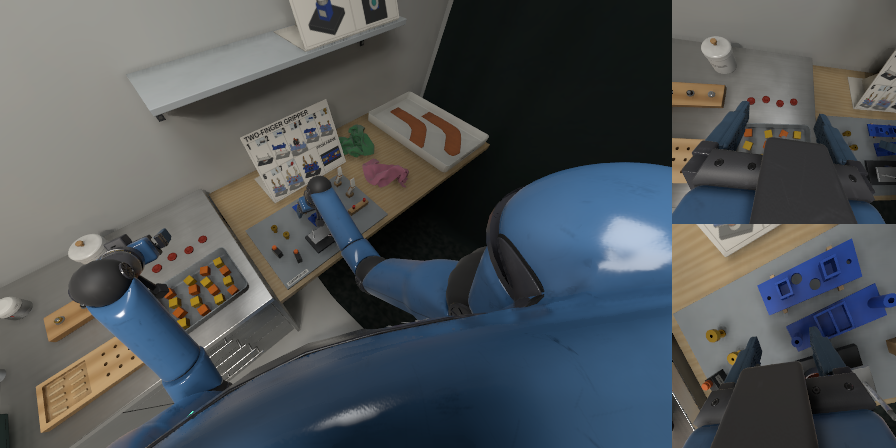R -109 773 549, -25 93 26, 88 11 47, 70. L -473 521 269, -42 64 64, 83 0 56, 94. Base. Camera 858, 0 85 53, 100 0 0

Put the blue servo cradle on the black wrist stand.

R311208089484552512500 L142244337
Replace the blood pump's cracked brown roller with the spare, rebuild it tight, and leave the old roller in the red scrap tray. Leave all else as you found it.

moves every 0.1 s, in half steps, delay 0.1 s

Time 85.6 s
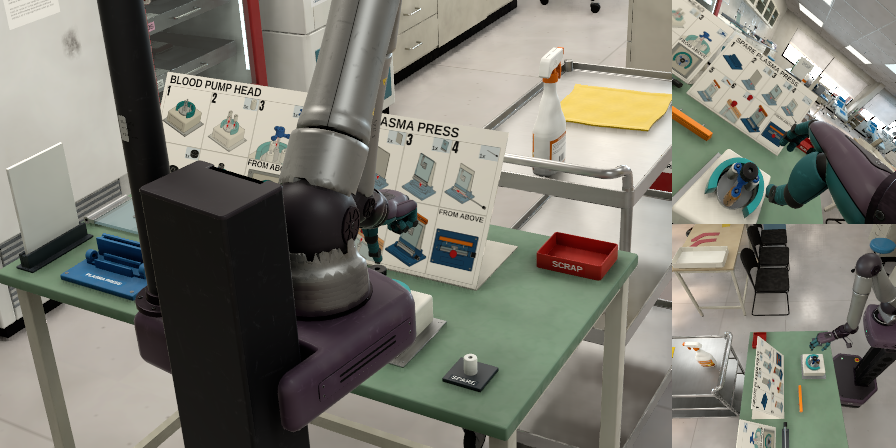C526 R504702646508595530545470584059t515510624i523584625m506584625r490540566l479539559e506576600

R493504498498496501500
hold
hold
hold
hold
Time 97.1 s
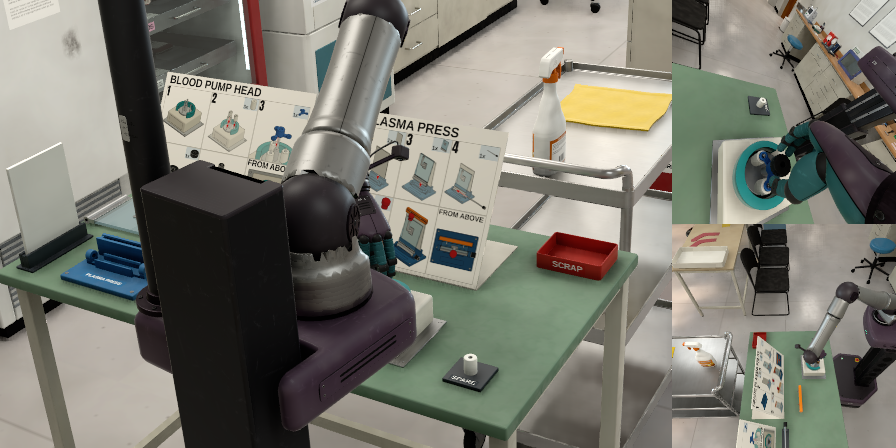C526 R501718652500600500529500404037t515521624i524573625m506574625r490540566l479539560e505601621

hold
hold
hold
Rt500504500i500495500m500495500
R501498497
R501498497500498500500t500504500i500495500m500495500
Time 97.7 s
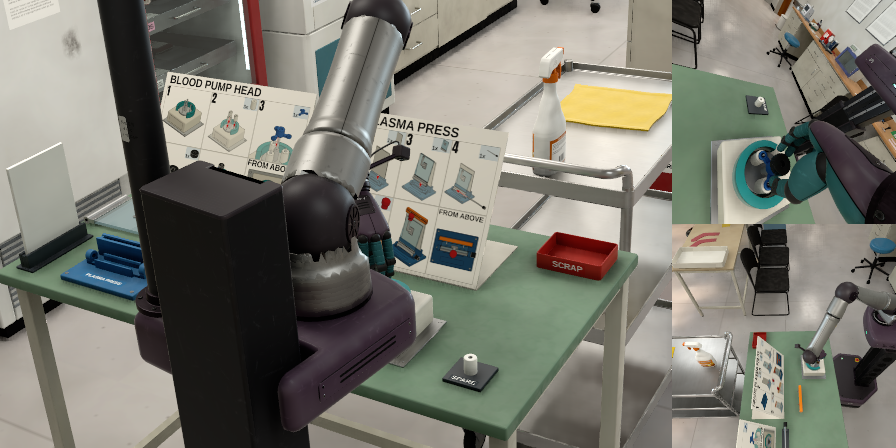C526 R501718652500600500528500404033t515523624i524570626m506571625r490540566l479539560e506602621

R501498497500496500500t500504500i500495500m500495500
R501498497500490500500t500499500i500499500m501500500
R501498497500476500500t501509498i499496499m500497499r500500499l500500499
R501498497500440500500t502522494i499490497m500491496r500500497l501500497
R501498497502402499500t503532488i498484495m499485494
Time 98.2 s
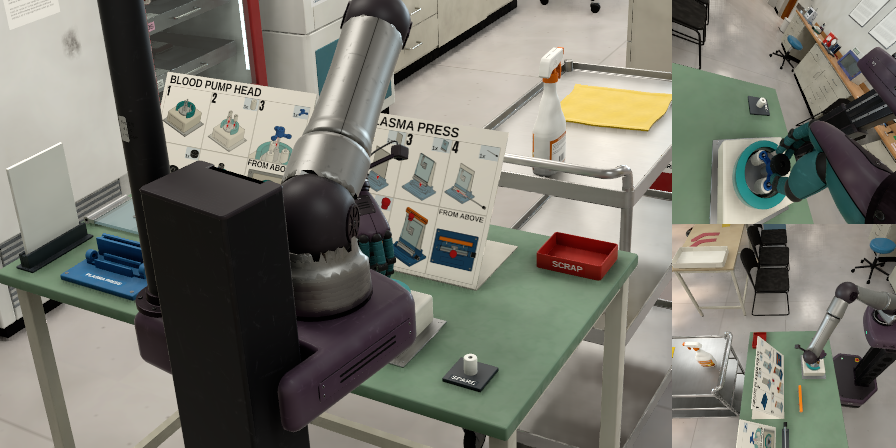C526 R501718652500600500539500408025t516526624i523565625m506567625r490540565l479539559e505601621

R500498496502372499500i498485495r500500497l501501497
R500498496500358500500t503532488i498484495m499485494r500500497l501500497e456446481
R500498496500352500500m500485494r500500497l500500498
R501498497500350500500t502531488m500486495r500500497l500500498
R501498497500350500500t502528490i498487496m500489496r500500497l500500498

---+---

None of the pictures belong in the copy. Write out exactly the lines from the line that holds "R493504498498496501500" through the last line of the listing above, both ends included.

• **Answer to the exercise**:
R493504498498496501500
hold
hold
hold
hold
Time 97.1 s
C526 R501718652500600500529500404037t515521624i524573625m506574625r490540566l479539560e505601621

hold
hold
hold
Rt500504500i500495500m500495500
R501498497
R501498497500498500500t500504500i500495500m500495500
Time 97.7 s
C526 R501718652500600500528500404033t515523624i524570626m506571625r490540566l479539560e506602621

R501498497500496500500t500504500i500495500m500495500
R501498497500490500500t500499500i500499500m501500500
R501498497500476500500t501509498i499496499m500497499r500500499l500500499
R501498497500440500500t502522494i499490497m500491496r500500497l501500497
R501498497502402499500t503532488i498484495m499485494
Time 98.2 s
C526 R501718652500600500539500408025t516526624i523565625m506567625r490540565l479539559e505601621

R500498496502372499500i498485495r500500497l501501497
R500498496500358500500t503532488i498484495m499485494r500500497l501500497e456446481
R500498496500352500500m500485494r500500497l500500498
R501498497500350500500t502531488m500486495r500500497l500500498
R501498497500350500500t502528490i498487496m500489496r500500497l500500498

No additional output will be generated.